Apple's Unprecedented Move: Mac and iPad Prices Spike Up to 25% Amid "RAMageddon"
In a sudden, mid-cycle shift, Apple has hiked the starting prices of its major iPad and Mac configurations globally due to rising memory costs. The price increase—spurred by AI data centers hogging global supply—has sent Apple's stock tumbling by almost 6%.
Key takeaways
- • In a sudden, mid-cycle shift, Apple has hiked the starting prices of its major iPad and Mac configurations globally due to rising memory costs
- • The price increase—spurred by AI data centers hogging global supply—has sent Apple's stock tumbling by almost 6%

Apple's Unprecedented Move: Mac and iPad Prices Spike Up to 25% Amid "RAMageddon"
On Thursday, June 25, 2026, Apple did something it almost never does. In a sudden, mid-cycle update that caught the tech world completely off guard, the Cupertino giant updated its online store with steep price hikes across almost its entire Mac and iPad lineup. The company cited the skyrocketing cost of memory and storage components as the sole culprit, warning that it can no longer shield consumers from the soaring costs of DRAM and NAND flash memory.
The sudden price adjustments hit some of Apple’s most popular consumer hardware, sending the company’s stock tumbling by nearly 6% as investors reacted to the potential cooling of consumer demand.

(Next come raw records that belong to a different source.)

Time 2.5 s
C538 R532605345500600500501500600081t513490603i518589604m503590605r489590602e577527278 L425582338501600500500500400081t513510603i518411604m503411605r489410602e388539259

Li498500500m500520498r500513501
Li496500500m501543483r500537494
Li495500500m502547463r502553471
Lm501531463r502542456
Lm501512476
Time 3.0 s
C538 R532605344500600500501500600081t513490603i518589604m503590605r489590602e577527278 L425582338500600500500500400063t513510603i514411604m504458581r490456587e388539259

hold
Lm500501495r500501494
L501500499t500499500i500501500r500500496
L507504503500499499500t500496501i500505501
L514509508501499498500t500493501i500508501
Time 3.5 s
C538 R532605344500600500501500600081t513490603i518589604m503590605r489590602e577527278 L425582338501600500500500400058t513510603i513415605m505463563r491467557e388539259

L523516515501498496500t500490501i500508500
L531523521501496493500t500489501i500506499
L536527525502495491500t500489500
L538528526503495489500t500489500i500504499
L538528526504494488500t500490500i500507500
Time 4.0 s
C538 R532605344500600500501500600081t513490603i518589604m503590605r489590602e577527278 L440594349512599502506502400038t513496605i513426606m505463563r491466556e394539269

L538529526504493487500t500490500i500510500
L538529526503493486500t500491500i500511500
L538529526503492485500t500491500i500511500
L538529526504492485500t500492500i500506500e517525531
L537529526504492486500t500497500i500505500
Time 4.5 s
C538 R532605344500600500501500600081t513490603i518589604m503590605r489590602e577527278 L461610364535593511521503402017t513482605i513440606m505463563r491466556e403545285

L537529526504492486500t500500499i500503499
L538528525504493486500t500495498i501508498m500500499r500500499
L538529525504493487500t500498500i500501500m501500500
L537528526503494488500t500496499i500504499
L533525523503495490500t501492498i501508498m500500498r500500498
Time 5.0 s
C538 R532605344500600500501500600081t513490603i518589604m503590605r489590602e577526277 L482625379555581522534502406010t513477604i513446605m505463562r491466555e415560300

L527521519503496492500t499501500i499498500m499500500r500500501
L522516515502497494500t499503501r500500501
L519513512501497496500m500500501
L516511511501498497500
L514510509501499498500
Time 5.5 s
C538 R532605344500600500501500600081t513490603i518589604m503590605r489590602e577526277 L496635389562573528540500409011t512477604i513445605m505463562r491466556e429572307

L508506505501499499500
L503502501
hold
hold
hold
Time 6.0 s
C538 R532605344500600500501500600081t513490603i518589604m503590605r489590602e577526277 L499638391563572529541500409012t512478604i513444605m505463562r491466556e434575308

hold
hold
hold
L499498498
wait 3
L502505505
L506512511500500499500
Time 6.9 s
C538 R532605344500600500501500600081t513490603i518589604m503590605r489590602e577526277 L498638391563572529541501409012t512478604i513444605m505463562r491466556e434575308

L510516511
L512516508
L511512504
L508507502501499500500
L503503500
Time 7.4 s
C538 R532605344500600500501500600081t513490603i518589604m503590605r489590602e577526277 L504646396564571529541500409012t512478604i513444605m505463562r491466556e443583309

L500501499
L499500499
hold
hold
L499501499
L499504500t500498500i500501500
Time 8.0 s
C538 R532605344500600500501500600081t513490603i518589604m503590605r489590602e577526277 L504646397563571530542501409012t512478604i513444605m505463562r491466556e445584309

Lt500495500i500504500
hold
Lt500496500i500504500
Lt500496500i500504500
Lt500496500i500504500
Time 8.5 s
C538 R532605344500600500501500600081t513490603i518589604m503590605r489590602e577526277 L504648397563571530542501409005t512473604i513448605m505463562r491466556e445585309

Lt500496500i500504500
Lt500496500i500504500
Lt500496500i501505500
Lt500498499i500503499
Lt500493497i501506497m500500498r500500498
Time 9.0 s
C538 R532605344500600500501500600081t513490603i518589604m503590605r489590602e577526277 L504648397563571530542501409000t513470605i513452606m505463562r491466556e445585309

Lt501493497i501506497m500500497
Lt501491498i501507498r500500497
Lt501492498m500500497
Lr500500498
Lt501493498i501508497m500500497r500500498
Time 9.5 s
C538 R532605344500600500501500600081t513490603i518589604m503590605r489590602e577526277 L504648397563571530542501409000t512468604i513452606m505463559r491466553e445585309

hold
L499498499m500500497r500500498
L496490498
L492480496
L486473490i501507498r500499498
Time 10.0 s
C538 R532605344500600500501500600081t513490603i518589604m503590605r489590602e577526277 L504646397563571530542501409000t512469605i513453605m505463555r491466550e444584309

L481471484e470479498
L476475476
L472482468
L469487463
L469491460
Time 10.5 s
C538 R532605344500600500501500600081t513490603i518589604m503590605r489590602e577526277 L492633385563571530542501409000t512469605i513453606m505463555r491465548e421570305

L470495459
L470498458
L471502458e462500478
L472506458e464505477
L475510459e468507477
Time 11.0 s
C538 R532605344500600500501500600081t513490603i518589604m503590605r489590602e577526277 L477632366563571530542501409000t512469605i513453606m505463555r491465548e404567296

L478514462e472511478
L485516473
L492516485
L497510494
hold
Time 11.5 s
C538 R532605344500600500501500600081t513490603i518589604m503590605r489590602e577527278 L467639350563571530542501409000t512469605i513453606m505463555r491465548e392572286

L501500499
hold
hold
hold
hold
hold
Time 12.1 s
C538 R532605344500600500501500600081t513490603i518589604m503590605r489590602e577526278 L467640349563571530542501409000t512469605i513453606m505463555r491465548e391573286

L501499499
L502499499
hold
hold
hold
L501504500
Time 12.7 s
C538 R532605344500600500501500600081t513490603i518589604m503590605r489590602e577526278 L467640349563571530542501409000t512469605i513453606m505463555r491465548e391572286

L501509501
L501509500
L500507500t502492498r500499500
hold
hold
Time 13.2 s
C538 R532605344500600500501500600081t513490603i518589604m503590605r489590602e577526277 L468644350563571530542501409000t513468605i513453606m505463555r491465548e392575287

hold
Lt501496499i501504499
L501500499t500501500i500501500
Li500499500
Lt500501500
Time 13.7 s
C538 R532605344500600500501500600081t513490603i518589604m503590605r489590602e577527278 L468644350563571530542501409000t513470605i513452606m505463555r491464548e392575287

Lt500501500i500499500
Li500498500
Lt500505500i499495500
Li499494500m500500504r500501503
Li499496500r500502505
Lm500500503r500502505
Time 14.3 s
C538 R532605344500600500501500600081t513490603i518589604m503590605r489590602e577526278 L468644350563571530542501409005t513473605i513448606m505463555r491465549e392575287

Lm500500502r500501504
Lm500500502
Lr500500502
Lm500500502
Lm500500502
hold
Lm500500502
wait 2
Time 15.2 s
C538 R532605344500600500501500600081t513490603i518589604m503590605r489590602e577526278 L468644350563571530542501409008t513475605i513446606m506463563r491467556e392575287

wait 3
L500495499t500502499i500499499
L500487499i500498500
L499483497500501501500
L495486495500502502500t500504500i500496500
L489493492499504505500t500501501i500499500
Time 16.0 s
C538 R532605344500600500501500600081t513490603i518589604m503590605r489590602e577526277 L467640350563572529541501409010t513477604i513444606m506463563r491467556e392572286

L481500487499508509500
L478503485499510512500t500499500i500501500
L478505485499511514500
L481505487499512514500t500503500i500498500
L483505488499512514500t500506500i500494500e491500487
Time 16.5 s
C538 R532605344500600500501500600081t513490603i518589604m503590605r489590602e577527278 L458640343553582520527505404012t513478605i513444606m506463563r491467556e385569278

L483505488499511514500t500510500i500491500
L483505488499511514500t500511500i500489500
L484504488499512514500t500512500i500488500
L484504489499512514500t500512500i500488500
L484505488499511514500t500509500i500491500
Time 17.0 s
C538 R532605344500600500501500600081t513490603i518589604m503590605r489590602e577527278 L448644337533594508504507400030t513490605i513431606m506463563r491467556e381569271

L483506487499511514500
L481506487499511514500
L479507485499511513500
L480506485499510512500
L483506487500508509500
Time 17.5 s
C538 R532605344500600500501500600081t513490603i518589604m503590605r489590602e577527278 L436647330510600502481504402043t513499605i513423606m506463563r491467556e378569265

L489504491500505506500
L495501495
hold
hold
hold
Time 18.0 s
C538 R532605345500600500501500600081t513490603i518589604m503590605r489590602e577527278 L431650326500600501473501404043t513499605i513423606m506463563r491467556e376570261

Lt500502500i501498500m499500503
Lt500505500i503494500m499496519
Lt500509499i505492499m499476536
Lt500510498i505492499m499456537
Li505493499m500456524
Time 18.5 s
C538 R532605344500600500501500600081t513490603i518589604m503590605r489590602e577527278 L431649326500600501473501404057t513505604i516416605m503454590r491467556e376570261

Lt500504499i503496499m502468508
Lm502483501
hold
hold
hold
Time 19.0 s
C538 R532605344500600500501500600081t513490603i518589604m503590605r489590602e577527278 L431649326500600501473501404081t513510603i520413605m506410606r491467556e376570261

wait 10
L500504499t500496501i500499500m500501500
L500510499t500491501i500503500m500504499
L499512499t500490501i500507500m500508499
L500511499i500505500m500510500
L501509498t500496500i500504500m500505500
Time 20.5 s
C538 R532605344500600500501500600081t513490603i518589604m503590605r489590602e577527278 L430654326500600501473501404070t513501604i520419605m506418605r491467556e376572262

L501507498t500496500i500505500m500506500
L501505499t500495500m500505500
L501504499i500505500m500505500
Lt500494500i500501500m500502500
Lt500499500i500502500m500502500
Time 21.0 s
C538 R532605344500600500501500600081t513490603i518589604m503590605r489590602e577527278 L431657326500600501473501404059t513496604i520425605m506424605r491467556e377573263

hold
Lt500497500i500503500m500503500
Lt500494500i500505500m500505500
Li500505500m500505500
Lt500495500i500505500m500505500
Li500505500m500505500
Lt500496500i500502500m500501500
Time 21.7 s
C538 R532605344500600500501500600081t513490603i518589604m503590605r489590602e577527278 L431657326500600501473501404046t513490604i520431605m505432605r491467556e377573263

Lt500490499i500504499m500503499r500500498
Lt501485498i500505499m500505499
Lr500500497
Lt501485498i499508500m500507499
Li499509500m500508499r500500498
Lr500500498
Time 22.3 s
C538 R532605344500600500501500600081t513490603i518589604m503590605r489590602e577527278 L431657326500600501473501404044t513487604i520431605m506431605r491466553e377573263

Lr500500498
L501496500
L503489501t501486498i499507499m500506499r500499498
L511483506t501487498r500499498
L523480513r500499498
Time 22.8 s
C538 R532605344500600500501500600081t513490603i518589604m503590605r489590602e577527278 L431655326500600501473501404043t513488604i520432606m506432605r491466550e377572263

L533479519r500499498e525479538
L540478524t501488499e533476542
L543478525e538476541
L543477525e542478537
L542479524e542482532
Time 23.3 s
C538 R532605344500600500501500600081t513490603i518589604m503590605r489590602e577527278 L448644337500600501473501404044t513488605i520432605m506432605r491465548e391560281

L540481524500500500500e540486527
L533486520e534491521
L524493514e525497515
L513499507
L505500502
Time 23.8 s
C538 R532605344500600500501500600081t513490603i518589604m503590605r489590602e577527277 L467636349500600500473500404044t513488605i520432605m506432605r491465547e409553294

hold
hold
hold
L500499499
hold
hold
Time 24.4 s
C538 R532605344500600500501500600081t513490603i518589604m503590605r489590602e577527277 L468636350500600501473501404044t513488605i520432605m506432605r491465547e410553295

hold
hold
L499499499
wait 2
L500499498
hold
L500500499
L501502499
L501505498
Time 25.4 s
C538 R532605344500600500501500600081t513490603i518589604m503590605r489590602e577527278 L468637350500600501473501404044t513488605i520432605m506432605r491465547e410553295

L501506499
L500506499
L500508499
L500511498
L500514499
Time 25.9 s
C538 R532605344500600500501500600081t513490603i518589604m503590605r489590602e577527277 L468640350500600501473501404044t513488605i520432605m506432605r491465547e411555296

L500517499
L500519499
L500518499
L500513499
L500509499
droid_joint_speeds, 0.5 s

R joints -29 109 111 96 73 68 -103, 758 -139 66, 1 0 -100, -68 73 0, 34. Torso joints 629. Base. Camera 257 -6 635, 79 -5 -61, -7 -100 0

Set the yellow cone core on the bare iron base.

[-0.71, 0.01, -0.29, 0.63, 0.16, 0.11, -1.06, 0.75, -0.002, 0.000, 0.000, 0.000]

The Toll of "RAMageddon": The New Price List
The price hikes are substantial, representing increases of up to 25%. Below are the most notable changes implemented immediately on Apple’s global storefronts:
- MacBook Neo (Base 256GB): Rose from $599 to $699 (a $100 increase).
- MacBook Air (512GB): Rose from $1,099 to $1,299 (a $200 increase).
- MacBook Pro (Base 14-inch 1TB): Rose from $1,699 to $1,999 (a $300 increase).
- iPad Air (128GB): Rose from $599 to $749 (a $150 / 25% increase).
- iPad Pro (WiFi 256GB): Rose from $999 to $1,199 (a $200 increase).
Even secondary devices felt the squeeze; the Apple TV jumped from $149 to $199, and the Apple Vision Pro saw a $200 bump to $3,699. Conspicuously spared is the iPhone, Apple’s primary cash cow, though analysts expect pricing pressure may catch up to the flagship line ahead of the iPhone 18 launch this autumn.

AI Servers Are Devouring Consumer Silicon
How did we get here? The crisis, which tech traders are calling "RAMageddon," is directly tied to the exponential buildout of artificial intelligence data centers. Enterprise AI chips and large language model training systems require vast, unprecedented amounts of high-performance memory.
Major memory producers like Micron, Samsung, and SK Hynix have redirected their manufacturing capacity to high-bandwidth server memory, leaving consumer electronics makers to fight over what remains. According to industry tracker TrendForce, contract prices for DRAM surged by nearly 98% in the first quarter of 2026 alone, with further double-digit hikes hitting this quarter.
Tim Cook’s "Hundred-Year Flood"
Outgoing Apple CEO Tim Cook—who will hand over the reins to John Ternus on September 1—was unusually blunt in addressing the situation. "This is a hundred-year flood," Cook remarked, noting that the component price surges are unlike anything the industry has seen in over 40 years.
With data centers projected to devour roughly 70% of global memory production by the end of the year, relief for consumers is far on the horizon. Industry insiders warn that memory supply is unlikely to loosen meaningfully until at least 2028, meaning these inflated Mac and iPad price tags are likely here to stay.